The paradox of Van Valkenburg’s handiwork is that by formulating a metric that eschews any knowledge whatsoever of points scored, he in fact created the perfect conditions under which scoring margin, adjusted for strength of schedule, could and has become a surpassingly powerful evaluative tool. But those of us who use that tool should acknowledge the analytic free ride we’ve been given, courtesy of Van Valkenburg. The stats we’re able to deploy in 2012 are great at evaluating teams — but the only teams we’ve ever been able to evaluate have been ones striving to look good to Jim Van Valkenburg, and not to us.

One of the criticisms offered by RPI proponents is that accounting for margin of victory encourages running up the score. While I think this is largely overstated as a sportsmanship concern, and the true opportunities to “run up the score” are few and far between once we get past the largely disparate matchups early in the non-conference, it is true that teams are not incentivized to maintain the level of their leads late. Teams optimize winning, whereas if they knew margin matters, they may work harder to maintain that 18 point lead late, rather than put in the walk-on with 90 seconds left.

I’ve got a proposal, though, that would maintain that “striving to look good to Van Valkenburg” motive, while still accounting for scoring margin. I personally don’t believe that we should just select teams based on efficiency stats or scoring margin. Teams that win key games should be rewarded, even if our efficiency numbers say they should be a few slots below the team they beat.

My issue with the RPI is that it is a bad system for measuring which wins were actually quality.
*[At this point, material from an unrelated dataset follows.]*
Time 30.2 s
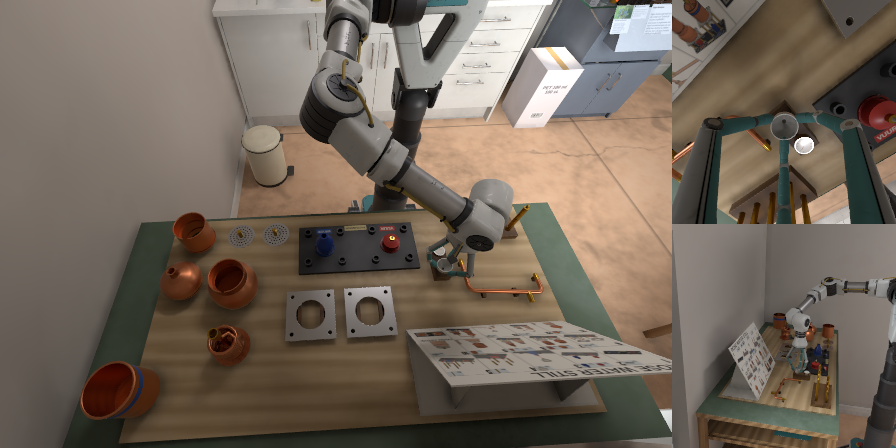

As I said previously, it’s like the whisper game, and you’re looking several iterations down to determine what is a good win. And despite what the committee says, wins over Top 20, Top 50, etc. RPI teams matter.

So my proposal is this. Use the efficiency stats, and much like Norlander’s post above, use as many quality ones as possible to minimize outliers. Then use those rankings, and not the RPI, to determine which wins are good, which losses are bad, and everywhere in between. The result is that the teams that are seeded higher than their efficiency rankings will have earned those spots by proving they can beat the best teams, and not through some three-level shell game.

Because my industriousness is overrated, I only looked at the Pomeroy ratings for this project, but I went through and assigned points for wins, and negative points for losses. Points were assigned in an exponential fashion, so that Kentucky was worth more than a win over Missouri, while teams ranked 60th and 75th would be worth basically the same for a win, and any win against a team ranked below #230 was lumped together for tournament teams, and largely worthless. Similarly, bad losses were way more costly.

The specific weights I used could certainly be adjusted to reflect whatever value (Elite Wins, Avoiding Bad Losses, etc) you wanted to emphasis, and it would probably move teams a seed line or two. However, I think these reflect a pretty good bracket, and it combines efficiency and actual wins and avoiding bad losses. The teams don’t have an incentive to run up scores despite the use of efficiency stats. Running up the score would only benefit your future opponents, not you.

So what does this week’s bracket look like, with our RPI-like emphasis on key wins and avoiding bad losses, laid over Pomeroy’s efficiency numbers? Here it is. This is a straight bracket using the results this year, and from their you could make adjustments, like Illinois’ recent poor form dropping them out, New Mexico’s early bad loss counting for less and bumping them up, or moving numerous teams slightly with personnel changes or injuries. The CAA should like this method, by the way, because it says that both VCU and Drexel should be in the running for at-large spots despite the conference’s low RPI standing.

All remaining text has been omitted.